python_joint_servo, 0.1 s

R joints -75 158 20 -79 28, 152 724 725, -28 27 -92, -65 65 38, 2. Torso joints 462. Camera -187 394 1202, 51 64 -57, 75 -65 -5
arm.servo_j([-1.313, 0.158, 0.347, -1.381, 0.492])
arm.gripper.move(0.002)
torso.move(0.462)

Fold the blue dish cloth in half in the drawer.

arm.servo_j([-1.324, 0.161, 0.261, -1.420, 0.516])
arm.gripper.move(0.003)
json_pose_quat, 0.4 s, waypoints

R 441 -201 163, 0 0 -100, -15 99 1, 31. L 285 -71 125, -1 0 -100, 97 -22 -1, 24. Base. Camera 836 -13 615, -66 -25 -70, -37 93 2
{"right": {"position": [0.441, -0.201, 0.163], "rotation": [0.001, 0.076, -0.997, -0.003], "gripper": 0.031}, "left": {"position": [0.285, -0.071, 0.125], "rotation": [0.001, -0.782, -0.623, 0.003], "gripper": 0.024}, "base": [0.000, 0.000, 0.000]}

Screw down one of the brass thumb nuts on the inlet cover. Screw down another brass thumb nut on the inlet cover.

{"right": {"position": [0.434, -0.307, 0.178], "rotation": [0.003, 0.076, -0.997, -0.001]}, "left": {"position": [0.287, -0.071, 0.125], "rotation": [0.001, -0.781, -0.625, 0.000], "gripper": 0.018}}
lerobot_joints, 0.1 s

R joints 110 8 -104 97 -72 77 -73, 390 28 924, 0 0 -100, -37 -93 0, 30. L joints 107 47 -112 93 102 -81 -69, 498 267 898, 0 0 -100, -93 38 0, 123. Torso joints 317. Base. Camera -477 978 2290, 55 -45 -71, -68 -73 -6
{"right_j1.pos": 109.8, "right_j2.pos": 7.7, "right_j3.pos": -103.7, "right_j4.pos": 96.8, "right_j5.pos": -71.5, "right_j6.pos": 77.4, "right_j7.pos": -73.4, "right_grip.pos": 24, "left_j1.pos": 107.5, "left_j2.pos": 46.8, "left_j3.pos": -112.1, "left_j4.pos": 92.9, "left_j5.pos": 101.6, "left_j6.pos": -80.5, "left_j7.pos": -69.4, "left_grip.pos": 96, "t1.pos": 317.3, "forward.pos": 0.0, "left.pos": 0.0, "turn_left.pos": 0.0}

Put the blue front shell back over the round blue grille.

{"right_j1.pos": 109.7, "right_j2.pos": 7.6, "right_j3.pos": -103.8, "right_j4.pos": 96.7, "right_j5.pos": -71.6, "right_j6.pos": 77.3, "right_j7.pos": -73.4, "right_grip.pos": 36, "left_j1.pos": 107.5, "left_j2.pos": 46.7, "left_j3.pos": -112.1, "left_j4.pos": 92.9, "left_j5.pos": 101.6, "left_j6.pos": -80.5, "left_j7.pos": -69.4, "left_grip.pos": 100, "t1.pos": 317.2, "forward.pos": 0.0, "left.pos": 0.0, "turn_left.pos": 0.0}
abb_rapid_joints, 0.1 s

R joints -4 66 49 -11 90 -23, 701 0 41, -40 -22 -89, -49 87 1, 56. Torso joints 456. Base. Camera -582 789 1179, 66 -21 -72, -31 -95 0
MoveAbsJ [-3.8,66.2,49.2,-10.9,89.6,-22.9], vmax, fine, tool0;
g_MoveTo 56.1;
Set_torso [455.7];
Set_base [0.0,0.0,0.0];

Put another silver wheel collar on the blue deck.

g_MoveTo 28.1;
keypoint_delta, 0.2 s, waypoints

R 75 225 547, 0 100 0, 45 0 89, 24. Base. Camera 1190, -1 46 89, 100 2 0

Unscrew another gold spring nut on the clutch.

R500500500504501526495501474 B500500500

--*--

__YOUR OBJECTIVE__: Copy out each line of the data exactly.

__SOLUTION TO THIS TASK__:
python_joint_servo, 0.1 s

R joints -75 158 20 -79 28, 152 724 725, -28 27 -92, -65 65 38, 2. Torso joints 462. Camera -187 394 1202, 51 64 -57, 75 -65 -5
arm.servo_j([-1.313, 0.158, 0.347, -1.381, 0.492])
arm.gripper.move(0.002)
torso.move(0.462)

Fold the blue dish cloth in half in the drawer.

arm.servo_j([-1.324, 0.161, 0.261, -1.420, 0.516])
arm.gripper.move(0.003)
json_pose_quat, 0.4 s, waypoints

R 441 -201 163, 0 0 -100, -15 99 1, 31. L 285 -71 125, -1 0 -100, 97 -22 -1, 24. Base. Camera 836 -13 615, -66 -25 -70, -37 93 2
{"right": {"position": [0.441, -0.201, 0.163], "rotation": [0.001, 0.076, -0.997, -0.003], "gripper": 0.031}, "left": {"position": [0.285, -0.071, 0.125], "rotation": [0.001, -0.782, -0.623, 0.003], "gripper": 0.024}, "base": [0.000, 0.000, 0.000]}

Screw down one of the brass thumb nuts on the inlet cover. Screw down another brass thumb nut on the inlet cover.

{"right": {"position": [0.434, -0.307, 0.178], "rotation": [0.003, 0.076, -0.997, -0.001]}, "left": {"position": [0.287, -0.071, 0.125], "rotation": [0.001, -0.781, -0.625, 0.000], "gripper": 0.018}}
lerobot_joints, 0.1 s

R joints 110 8 -104 97 -72 77 -73, 390 28 924, 0 0 -100, -37 -93 0, 30. L joints 107 47 -112 93 102 -81 -69, 498 267 898, 0 0 -100, -93 38 0, 123. Torso joints 317. Base. Camera -477 978 2290, 55 -45 -71, -68 -73 -6
{"right_j1.pos": 109.8, "right_j2.pos": 7.7, "right_j3.pos": -103.7, "right_j4.pos": 96.8, "right_j5.pos": -71.5, "right_j6.pos": 77.4, "right_j7.pos": -73.4, "right_grip.pos": 24, "left_j1.pos": 107.5, "left_j2.pos": 46.8, "left_j3.pos": -112.1, "left_j4.pos": 92.9, "left_j5.pos": 101.6, "left_j6.pos": -80.5, "left_j7.pos": -69.4, "left_grip.pos": 96, "t1.pos": 317.3, "forward.pos": 0.0, "left.pos": 0.0, "turn_left.pos": 0.0}

Put the blue front shell back over the round blue grille.

{"right_j1.pos": 109.7, "right_j2.pos": 7.6, "right_j3.pos": -103.8, "right_j4.pos": 96.7, "right_j5.pos": -71.6, "right_j6.pos": 77.3, "right_j7.pos": -73.4, "right_grip.pos": 36, "left_j1.pos": 107.5, "left_j2.pos": 46.7, "left_j3.pos": -112.1, "left_j4.pos": 92.9, "left_j5.pos": 101.6, "left_j6.pos": -80.5, "left_j7.pos": -69.4, "left_grip.pos": 100, "t1.pos": 317.2, "forward.pos": 0.0, "left.pos": 0.0, "turn_left.pos": 0.0}
abb_rapid_joints, 0.1 s

R joints -4 66 49 -11 90 -23, 701 0 41, -40 -22 -89, -49 87 1, 56. Torso joints 456. Base. Camera -582 789 1179, 66 -21 -72, -31 -95 0
MoveAbsJ [-3.8,66.2,49.2,-10.9,89.6,-22.9], vmax, fine, tool0;
g_MoveTo 56.1;
Set_torso [455.7];
Set_base [0.0,0.0,0.0];

Put another silver wheel collar on the blue deck.

g_MoveTo 28.1;
keypoint_delta, 0.2 s, waypoints

R 75 225 547, 0 100 0, 45 0 89, 24. Base. Camera 1190, -1 46 89, 100 2 0

Unscrew another gold spring nut on the clutch.

R500500500504501526495501474 B500500500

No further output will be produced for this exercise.